Publication: Independent Online Issued: Date: 2003-11-07 Reporter: Jan Hennop, Sapa

RS452 : The Spy Who Loved Me Made Me Do It

 

Publication 

Independent Online

Date 2003-11-07

Reporter

Jan Hennop, Sapa

Web Link

www.iol.co.za

 

It was a tale of betrayal and treason that stunned those who knew her, the televised confession of a white South African lawyer who represented black and white militants in apartheid days, ate and drank and joked with them... and passed everything on to the feared secret police.

She did it, she said, for love... and to boost her self-esteem.

For weeks, allegations that South Africa's top prosecutor was a spy for the apartheid government under the code name "RS452" had kept the country riveted.

Then came the bombshell. Instead of Bulelani Ngcuka, the director of public prosecutions, Vanessa Brereton, now living in London, confessed to being the bearer of the code name, attributed to her in the 1980s.

She spilled the beans this week on South African television.

Brereton said her life as a spy was motivated by two things: Her infatuation with her "handler", Karl Edwards, and her burning hatred of communism.

"He (Edwards) made me feel special. He reinforced my anti-communist beliefs and I felt that I was doing something important for my country," she told the SABC's Special Assignment programme in London.

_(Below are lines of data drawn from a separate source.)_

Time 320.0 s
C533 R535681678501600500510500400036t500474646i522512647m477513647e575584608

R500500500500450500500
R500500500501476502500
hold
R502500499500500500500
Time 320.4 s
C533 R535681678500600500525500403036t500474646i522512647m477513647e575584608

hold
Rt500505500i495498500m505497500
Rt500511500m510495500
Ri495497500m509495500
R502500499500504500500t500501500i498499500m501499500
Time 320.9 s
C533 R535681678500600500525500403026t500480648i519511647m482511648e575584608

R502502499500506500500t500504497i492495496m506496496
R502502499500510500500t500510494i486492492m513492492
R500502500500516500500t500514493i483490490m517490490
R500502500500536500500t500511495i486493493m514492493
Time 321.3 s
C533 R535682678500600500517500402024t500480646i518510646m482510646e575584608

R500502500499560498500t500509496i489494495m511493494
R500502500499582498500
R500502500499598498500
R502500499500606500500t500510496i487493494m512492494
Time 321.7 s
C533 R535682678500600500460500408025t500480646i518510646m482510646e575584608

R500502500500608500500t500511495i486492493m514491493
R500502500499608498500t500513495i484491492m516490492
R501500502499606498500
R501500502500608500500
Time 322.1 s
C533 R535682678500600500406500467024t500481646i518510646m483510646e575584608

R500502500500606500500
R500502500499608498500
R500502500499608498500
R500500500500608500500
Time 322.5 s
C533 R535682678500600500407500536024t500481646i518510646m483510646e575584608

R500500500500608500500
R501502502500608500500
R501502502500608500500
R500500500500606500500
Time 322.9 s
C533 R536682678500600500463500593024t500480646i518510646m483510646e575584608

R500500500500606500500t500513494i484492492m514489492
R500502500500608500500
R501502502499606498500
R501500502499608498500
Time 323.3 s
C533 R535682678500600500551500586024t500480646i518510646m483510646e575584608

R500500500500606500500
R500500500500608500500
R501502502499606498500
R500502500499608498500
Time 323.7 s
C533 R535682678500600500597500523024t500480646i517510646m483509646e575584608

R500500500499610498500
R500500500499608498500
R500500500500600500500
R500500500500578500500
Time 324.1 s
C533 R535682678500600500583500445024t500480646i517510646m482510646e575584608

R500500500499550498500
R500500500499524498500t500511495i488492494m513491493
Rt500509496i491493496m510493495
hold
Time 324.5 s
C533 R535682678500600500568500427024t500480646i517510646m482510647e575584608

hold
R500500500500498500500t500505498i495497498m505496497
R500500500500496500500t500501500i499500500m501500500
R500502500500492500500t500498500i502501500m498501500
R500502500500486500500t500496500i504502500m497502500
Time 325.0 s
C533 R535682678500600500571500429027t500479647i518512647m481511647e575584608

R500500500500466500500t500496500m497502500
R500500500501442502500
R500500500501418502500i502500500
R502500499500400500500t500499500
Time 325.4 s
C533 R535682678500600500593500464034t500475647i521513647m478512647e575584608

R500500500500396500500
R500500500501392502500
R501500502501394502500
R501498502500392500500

Brereton confessed to the spy tag late last month, following weeks of speculation about the identity of the mysterious "Agent RS452".

Ngcuka - who spend several years in apartheid jails in the mid 1980s - was accused of being a spy for the apartheid government by two senior members of the ruling African National Congress who are being investigated for corruption themselves by Ngcuka's unit.

Brereton told The Star newspaper: "I was RS452 and I have had enough of the lies and deceit."

She said it took her up to the late 1980s to finally realise that the security police she had been helping were "brutal".

"I once asked Karl about detainees being tortured. He said they never tortured detainees and that it was all a communist conspiracy," she told the state television programme.

She added: "I believed him, although beneath the surface I suppose I knew it could not possibly be true."

A final report by South Africa's Truth and Reconciliation Commission (TRC), appointed in 1995 by then president Nelson Mandela to probe atrocities committed under apartheid, said torture was widespread at the time in the province where Brereton worked.

"There was a sharp increase in killings, torture and severe ill treatment in 1985, just before (a) state of emergency. Torture was a key violation in the Eastern Cape."

Brereton described herself as a person with a low self-esteem as the result of a birth defect, which left her with a gnawing need for attention, power and control.

"I was born with a dislocated hip joint... my one leg was shorter than the other which led to my very low self-esteem. South African society is very sexist and I felt not that desirable. I guess I wanted people to take notice of me."

Former youth activist Looks Matoto told the Johannesburg-based Sunday Times how Brereton once in 1986, interviewed him in a see-through nightie.

"I confided to her that we were going to leave the country at the end of the week. I told her the names of the group. Two days later, all of us (were) arrested and imprisoned for over two days..."

Janet Cherry, then a banned activist represented by Brereton and now a science researcher, told the Cape Argus newspaper: "I am shocked, but not surprised, but also very sad."

Glenn Goosen, himself a human rights lawyer, said the implications for a lawyer who worked for an agency she fought on behalf of her clients were "quite serious."

"Her practice was entirely built on left-wing cases," he told the Cape Argus. "Personally, it is still difficult to come to terms with that level of betrayal."

With acknowledgements to Jan Hennop, Sapa-AFP and Independent Online.